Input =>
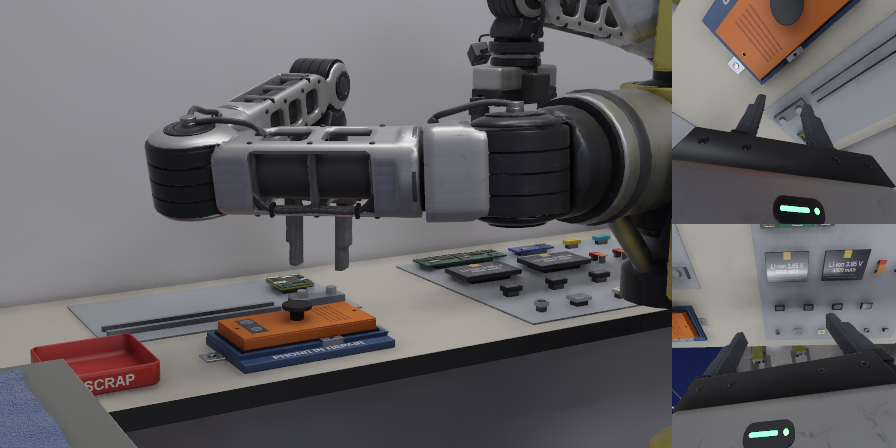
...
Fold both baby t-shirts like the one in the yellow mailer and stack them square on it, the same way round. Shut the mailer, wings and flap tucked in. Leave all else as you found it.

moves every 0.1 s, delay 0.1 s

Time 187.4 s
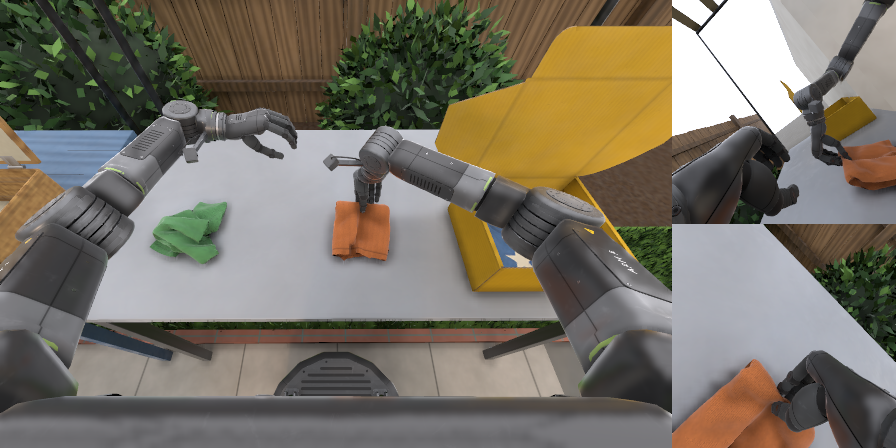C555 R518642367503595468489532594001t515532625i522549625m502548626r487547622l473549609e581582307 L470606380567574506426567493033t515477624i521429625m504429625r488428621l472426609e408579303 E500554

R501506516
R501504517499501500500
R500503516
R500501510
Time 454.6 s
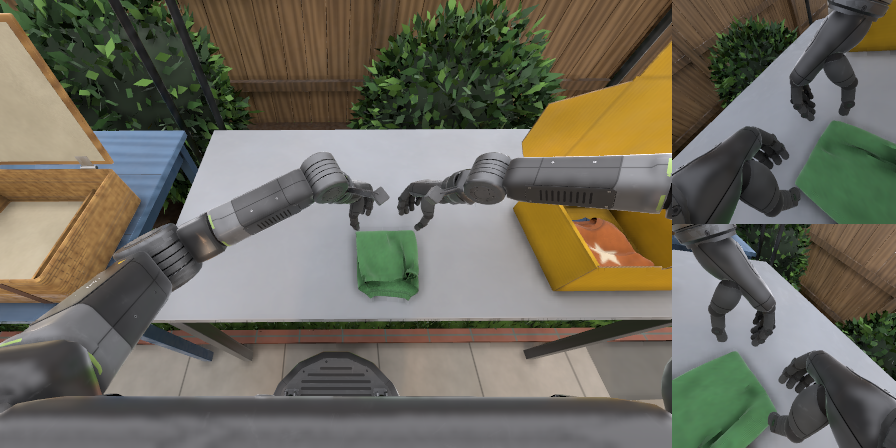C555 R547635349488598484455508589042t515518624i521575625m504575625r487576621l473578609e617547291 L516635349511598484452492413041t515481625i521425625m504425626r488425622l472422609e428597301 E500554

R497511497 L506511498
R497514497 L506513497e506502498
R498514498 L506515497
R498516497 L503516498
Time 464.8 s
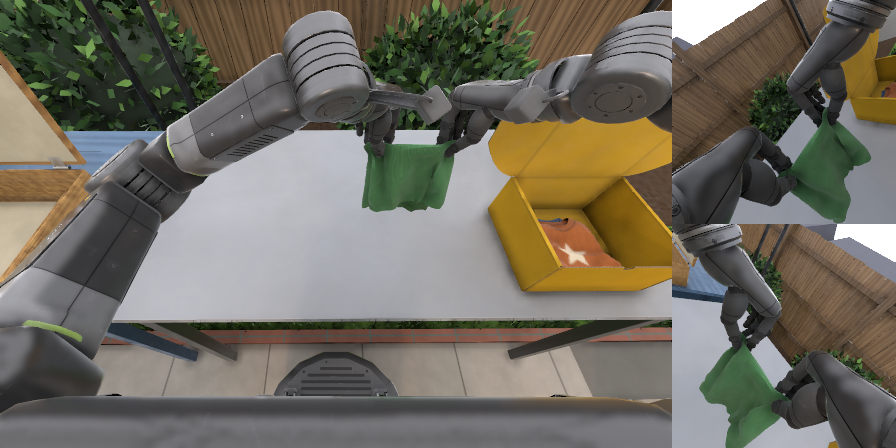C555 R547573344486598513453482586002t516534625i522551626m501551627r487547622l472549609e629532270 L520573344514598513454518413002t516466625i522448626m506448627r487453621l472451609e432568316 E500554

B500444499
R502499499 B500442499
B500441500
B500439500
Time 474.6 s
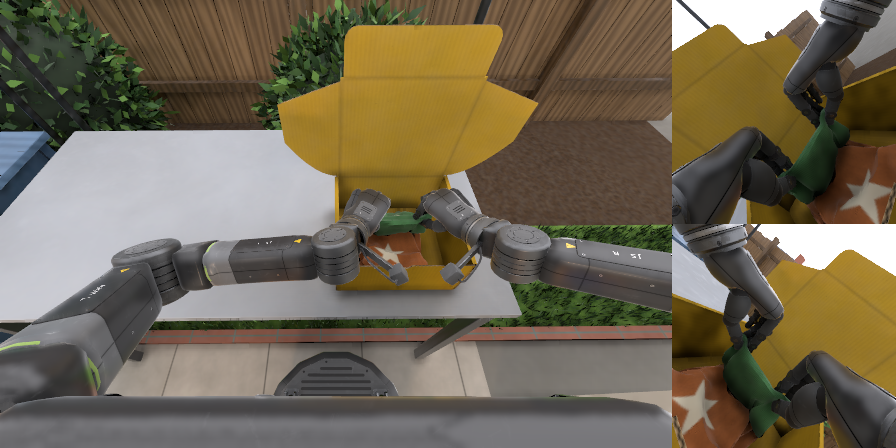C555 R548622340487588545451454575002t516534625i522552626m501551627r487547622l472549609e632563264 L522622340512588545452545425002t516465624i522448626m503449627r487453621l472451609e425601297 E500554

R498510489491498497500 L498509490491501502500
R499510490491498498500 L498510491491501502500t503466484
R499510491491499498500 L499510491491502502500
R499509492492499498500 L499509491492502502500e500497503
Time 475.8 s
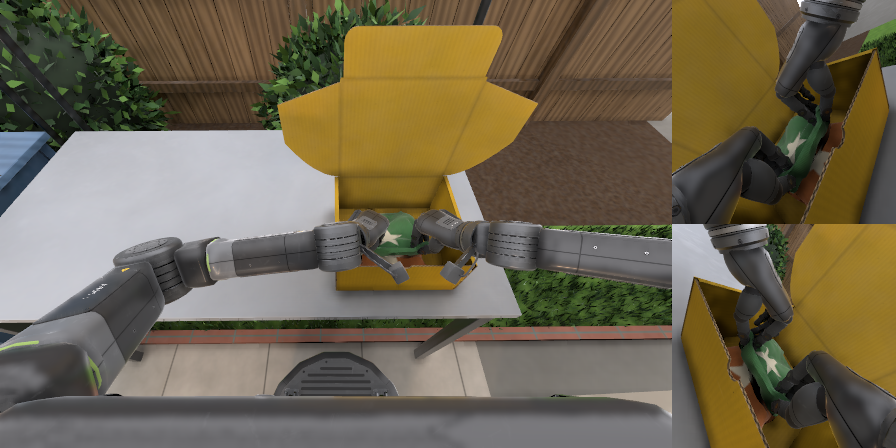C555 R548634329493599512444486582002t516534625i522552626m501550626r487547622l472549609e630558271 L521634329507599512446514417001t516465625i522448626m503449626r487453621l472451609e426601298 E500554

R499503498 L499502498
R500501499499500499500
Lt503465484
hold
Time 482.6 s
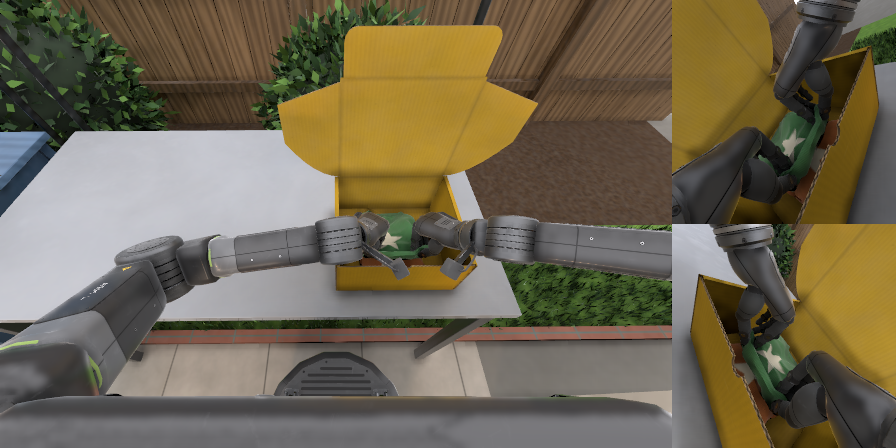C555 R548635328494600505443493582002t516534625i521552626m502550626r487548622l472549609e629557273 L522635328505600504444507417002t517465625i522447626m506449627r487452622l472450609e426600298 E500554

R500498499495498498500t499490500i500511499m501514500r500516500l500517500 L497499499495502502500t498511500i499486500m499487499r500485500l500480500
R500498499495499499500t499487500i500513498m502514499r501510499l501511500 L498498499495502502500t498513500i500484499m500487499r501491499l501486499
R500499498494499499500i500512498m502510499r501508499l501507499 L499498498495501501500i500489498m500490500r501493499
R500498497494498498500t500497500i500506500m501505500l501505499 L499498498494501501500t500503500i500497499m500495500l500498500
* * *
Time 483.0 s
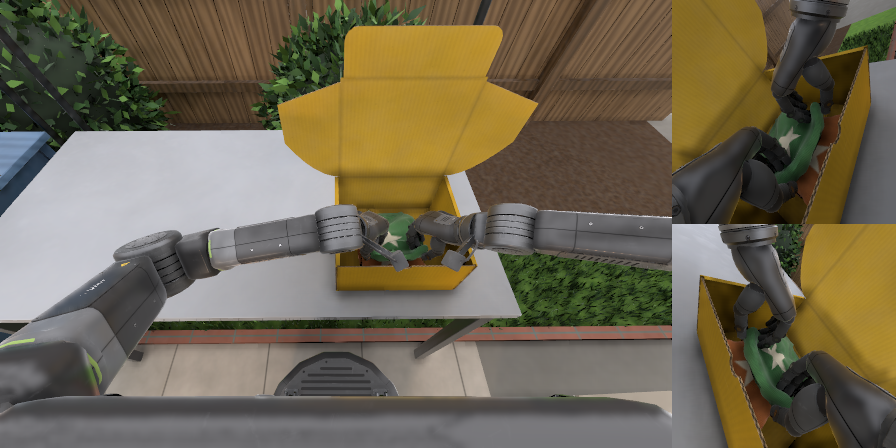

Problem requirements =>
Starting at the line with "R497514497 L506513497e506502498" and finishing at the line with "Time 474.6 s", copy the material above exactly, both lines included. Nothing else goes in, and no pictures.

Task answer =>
R497514497 L506513497e506502498
R498514498 L506515497
R498516497 L503516498
Time 464.8 s
C555 R547573344486598513453482586002t516534625i522551626m501551627r487547622l472549609e629532270 L520573344514598513454518413002t516466625i522448626m506448627r487453621l472451609e432568316 E500554

B500444499
R502499499 B500442499
B500441500
B500439500
Time 474.6 s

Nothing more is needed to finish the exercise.